The hardest one to start off with was the stranger critiquing. December of 2013, one of my biggest fears was showing someone my work. Seriously, if someone walks by when I'm writing, I'm super tempted to shut my computer lid or pull up the internet so they don't read it. If they ask about it, I put them off by saying I'll print it out or send it to them. I don't mean to put it off but I don't want them seeing it and finding out I'm really not a good writer but one of the many people who try but don't have what it takes.
I had to get over it.
When I put my book up on Amazon, I braced for the worst. Fortunately, my first draft has been read by a very small amount of people and the negative has been pretty minimal. The last few months of editing, I've been amazed people weren't meaner. It needed help! Big time!
So, have I gotten over my fear? Not really. But it's gotten a lot better. I still don't like people reading my book when I'm sitting there because I still tend to get sweaty palms but I'm volunteering it more by the day. If strangers ask me what I do, I tell them I'm a writer and then I give them a little synopsis about the book I'm working on. It's my dream job and instead of being scared of it, I'm starting to realize if I want it, I need to have courage and go for it. Will I ever be a best selling novelist? Probably not. Will I someday sign on with a reputable publisher to put my work into the world? Most likely. If I want it enough and work hard enough, it will happen. Now I just need to get there.
Starting January 1st, I decided this would be the year of conquering several of my fears. Putting together a short mental list, I've started working on almost all of them! I looked around online for critique groups but wasn't really too impressed with what I found. I found a free one but no one was very active on it and the one guy who answered me had my book for two weeks and never said a word or sent me his. Needless to say, I deleted his invitation to view my google doc.
I filled out a form for a group called Inspire Writers. They require a paid membership ($50.00 a year which isn't bad) but I wanted to see what they'd say. I wanted to be a part of a Christian group even though my book isn't really in the Christian genre because I didn't want to be reading a lot of the stuff that's going on outside of a Christian group.

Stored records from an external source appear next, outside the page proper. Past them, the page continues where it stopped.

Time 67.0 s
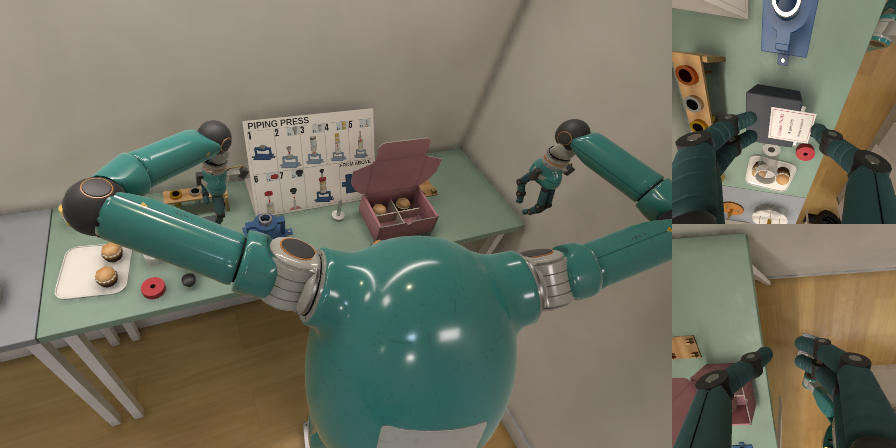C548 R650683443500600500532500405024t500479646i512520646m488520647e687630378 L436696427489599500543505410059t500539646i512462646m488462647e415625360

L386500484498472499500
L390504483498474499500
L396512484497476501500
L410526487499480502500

I got an email a few days later. The lady was very nice but clear that YA is a constantly growing genre and their groups are full. She also wanted to know if I had a membership and I said no. I don't mind paying for one but I kind of want to know if it would be beneficial to me first. She said the waiting list was quite long to get into the groups. I thanked her for her time and moved on...until a week later when she sent me another email. One of the ladies had decided to start another YA writing group and Carol (the lady who originally had talked to me) was giving me an opportunity to join! Not only that but she said I could do it for three months free to see if it suited me! No brainer.

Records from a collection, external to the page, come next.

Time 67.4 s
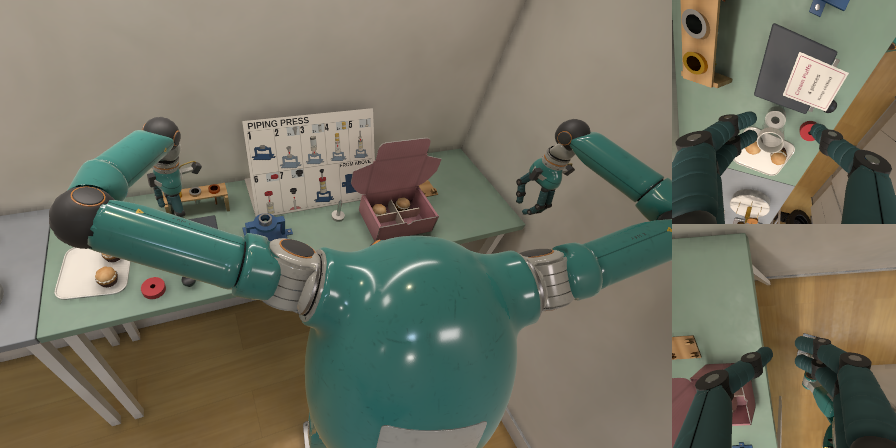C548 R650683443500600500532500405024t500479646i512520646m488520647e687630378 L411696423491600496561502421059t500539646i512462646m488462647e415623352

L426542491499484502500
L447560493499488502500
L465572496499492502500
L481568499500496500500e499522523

Now to what I'm going to be working on. I've settled on my King Arthur retelling. For anyone who knows me or read the beginning of this blog, retellings are where I started. The King Arthur story has be retold countless times with so many different angles but I have yet to read one I liked. The elements of my story sound similar to a few I've read but I'm going for a plot line I've never seen before. This is the initial synopsis I'm sending to my critique group.
Eighteen year old Gwen White lives with her abusive mother and new stepfather in a little town which hasn't ever taken notice of her existence. With the loss of her only friend as well as her trusty laptop, life for Gwen has hit an all time low.

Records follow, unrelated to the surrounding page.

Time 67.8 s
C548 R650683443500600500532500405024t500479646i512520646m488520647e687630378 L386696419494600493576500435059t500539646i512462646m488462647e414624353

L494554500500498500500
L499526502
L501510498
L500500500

When her stepfather sells her out for an experiment, Gwen finds herself in the last place she expected; Camelot. Complete with the knights, the sights, and Prince Arthur, Gwen has to navigate the strange territory in the hopes she'll get back home before the mythical legend takes a deadly turn.
My first chapter is due to be sent out on Sunday (the day after my twentieth birthday!) and I wish it would come already. I'm so nervous about what they'll say. After I get some critiques back, I'll post the chapter along with changes they suggested.